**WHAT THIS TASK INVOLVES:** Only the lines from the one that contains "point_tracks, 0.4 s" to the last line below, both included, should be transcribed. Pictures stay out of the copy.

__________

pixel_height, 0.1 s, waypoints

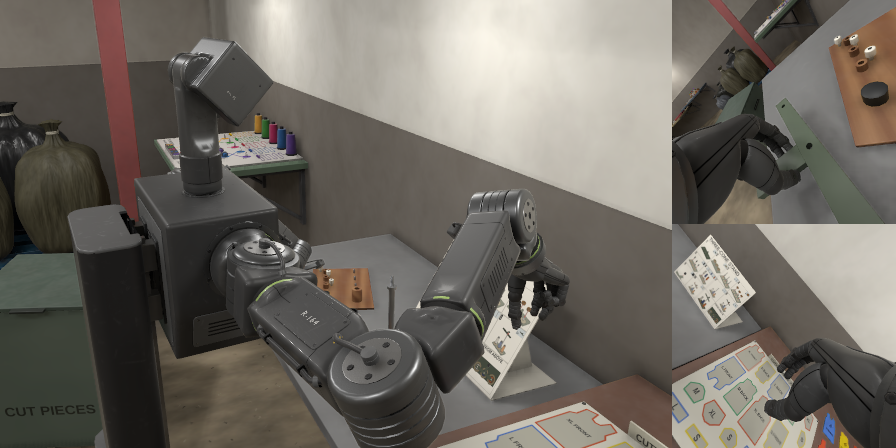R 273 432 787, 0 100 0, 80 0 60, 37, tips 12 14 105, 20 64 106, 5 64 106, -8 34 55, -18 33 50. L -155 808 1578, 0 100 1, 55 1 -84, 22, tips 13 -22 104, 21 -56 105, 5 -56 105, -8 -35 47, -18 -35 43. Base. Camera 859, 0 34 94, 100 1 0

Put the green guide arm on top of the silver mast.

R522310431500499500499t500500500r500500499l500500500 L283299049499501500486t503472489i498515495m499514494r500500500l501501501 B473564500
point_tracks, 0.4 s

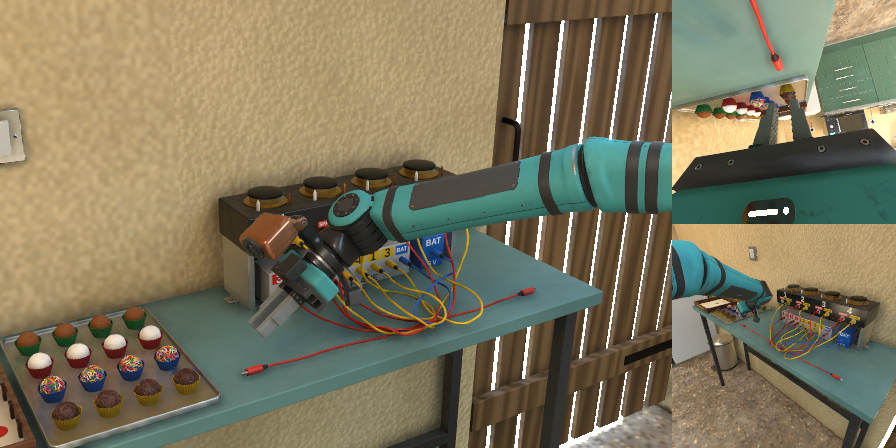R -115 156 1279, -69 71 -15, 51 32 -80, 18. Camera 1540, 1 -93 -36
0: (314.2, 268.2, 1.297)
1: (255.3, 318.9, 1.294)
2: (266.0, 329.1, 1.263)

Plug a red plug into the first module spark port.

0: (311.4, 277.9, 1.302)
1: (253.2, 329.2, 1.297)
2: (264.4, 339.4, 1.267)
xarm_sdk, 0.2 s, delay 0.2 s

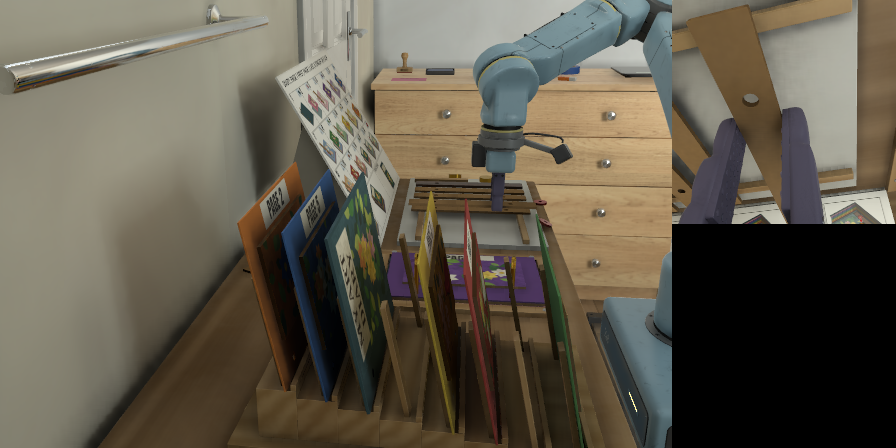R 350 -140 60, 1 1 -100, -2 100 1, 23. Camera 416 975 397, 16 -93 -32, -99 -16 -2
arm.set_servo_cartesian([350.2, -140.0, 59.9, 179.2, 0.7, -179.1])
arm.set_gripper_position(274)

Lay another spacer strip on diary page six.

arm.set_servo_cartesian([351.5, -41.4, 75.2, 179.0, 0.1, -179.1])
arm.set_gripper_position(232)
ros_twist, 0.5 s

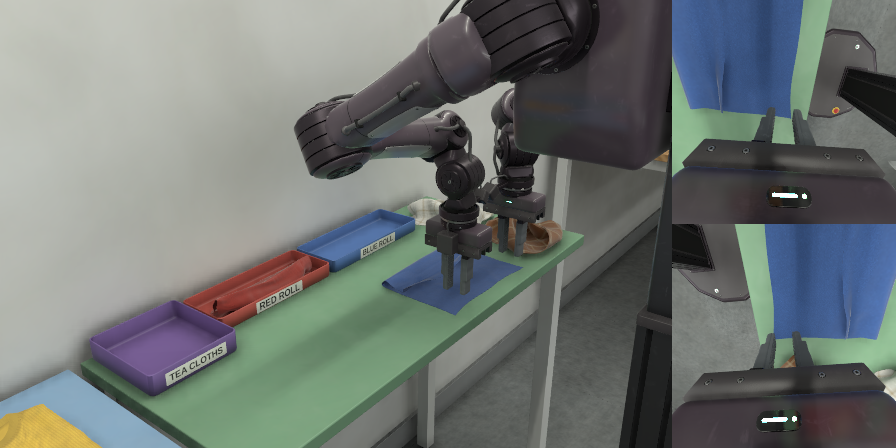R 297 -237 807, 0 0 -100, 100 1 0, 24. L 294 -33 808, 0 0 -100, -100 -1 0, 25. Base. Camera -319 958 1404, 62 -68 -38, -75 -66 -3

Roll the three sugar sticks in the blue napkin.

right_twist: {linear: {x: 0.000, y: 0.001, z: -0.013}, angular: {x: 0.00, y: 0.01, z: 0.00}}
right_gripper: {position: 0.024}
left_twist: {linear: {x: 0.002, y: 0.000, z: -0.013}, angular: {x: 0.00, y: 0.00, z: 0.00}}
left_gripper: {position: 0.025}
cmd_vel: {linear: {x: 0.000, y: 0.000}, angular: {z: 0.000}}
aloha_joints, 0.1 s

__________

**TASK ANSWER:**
point_tracks, 0.4 s

R -115 156 1279, -69 71 -15, 51 32 -80, 18. Camera 1540, 1 -93 -36
0: (314.2, 268.2, 1.297)
1: (255.3, 318.9, 1.294)
2: (266.0, 329.1, 1.263)

Plug a red plug into the first module spark port.

0: (311.4, 277.9, 1.302)
1: (253.2, 329.2, 1.297)
2: (264.4, 339.4, 1.267)
xarm_sdk, 0.2 s, delay 0.2 s

R 350 -140 60, 1 1 -100, -2 100 1, 23. Camera 416 975 397, 16 -93 -32, -99 -16 -2
arm.set_servo_cartesian([350.2, -140.0, 59.9, 179.2, 0.7, -179.1])
arm.set_gripper_position(274)

Lay another spacer strip on diary page six.

arm.set_servo_cartesian([351.5, -41.4, 75.2, 179.0, 0.1, -179.1])
arm.set_gripper_position(232)
ros_twist, 0.5 s

R 297 -237 807, 0 0 -100, 100 1 0, 24. L 294 -33 808, 0 0 -100, -100 -1 0, 25. Base. Camera -319 958 1404, 62 -68 -38, -75 -66 -3

Roll the three sugar sticks in the blue napkin.

right_twist: {linear: {x: 0.000, y: 0.001, z: -0.013}, angular: {x: 0.00, y: 0.01, z: 0.00}}
right_gripper: {position: 0.024}
left_twist: {linear: {x: 0.002, y: 0.000, z: -0.013}, angular: {x: 0.00, y: 0.00, z: 0.00}}
left_gripper: {position: 0.025}
cmd_vel: {linear: {x: 0.000, y: 0.000}, angular: {z: 0.000}}
aloha_joints, 0.1 s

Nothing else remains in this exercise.